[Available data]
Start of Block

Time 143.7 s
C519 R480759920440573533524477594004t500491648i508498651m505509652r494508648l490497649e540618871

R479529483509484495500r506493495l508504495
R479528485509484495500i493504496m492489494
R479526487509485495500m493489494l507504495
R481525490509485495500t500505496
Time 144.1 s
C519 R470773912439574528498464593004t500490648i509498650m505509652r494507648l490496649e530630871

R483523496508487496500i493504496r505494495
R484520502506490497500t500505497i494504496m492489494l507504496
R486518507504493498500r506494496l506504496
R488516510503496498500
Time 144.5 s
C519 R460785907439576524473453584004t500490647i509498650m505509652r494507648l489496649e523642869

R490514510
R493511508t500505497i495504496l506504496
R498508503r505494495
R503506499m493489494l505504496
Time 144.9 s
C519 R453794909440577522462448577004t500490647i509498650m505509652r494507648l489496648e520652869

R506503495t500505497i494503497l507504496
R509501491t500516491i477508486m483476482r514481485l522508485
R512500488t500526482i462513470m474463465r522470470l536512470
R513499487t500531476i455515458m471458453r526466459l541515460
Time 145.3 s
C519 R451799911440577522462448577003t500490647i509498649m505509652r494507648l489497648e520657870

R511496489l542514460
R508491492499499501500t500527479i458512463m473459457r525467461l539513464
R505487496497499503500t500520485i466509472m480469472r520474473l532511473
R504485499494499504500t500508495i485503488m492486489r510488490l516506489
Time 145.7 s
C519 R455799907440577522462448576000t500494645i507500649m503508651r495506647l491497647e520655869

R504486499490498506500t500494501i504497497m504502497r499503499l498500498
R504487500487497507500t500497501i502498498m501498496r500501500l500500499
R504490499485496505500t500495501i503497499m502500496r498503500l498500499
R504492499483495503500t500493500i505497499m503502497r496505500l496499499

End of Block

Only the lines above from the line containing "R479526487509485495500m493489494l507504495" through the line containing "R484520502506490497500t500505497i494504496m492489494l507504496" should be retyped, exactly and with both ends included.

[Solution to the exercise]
R479526487509485495500m493489494l507504495
R481525490509485495500t500505496
Time 144.1 s
C519 R470773912439574528498464593004t500490648i509498650m505509652r494507648l490496649e530630871

R483523496508487496500i493504496r505494495
R484520502506490497500t500505497i494504496m492489494l507504496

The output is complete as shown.